Microsoft on Tuesday announced the new security features that will be available in the latest version of Windows 11.
Windows 11 feature updates are released in the second half of each calendar year. The latest update, 23H2, is being gradually rolled out to users, with Microsoft expecting the new features to reach all devices by the release of the November 2023 security updates.

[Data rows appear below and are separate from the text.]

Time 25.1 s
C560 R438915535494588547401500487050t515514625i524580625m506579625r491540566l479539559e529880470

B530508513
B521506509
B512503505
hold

However, customers with eligible devices running Windows 11 version 22H2 can get the updates sooner by going to the Windows Update section in Settings and enabling the ‘Get the latest updates as soon as they’re available’ option.

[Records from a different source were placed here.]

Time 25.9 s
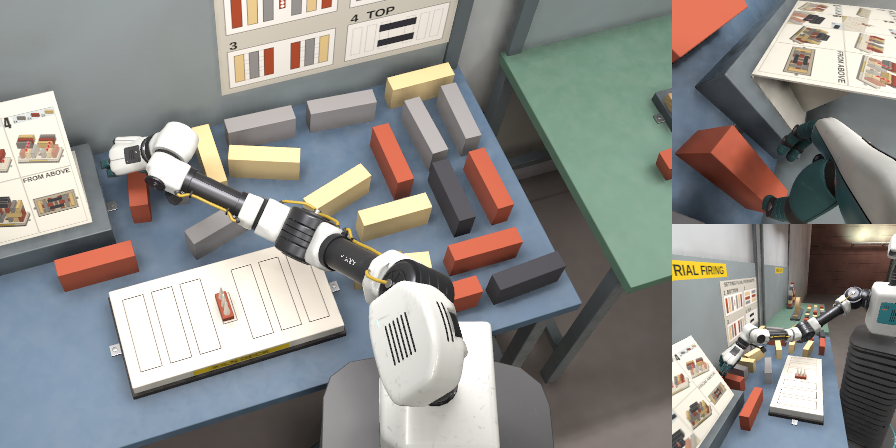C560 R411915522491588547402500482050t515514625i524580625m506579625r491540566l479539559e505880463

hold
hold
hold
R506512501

Microsoft said its goal is to simplify and modernize security for IT teams by reducing the attack surface.
The latest Windows 11 update expands support for passkeys, which are replacing passwords to offer enhanced security. Users will be able to use and secure passkeys via their phone or Windows Hello (including Hello for Business), enabling them to sign in to a website or application using a device PIN, their face or their fingerprint.
On Windows 11, passkeys will work not only with Microsoft’s Edge browser, but also Chrome, Firefox, and others.
In addition, organizations can remove the use of passwords right from the start by using Windows Hello for Business or FIDO2 security keys.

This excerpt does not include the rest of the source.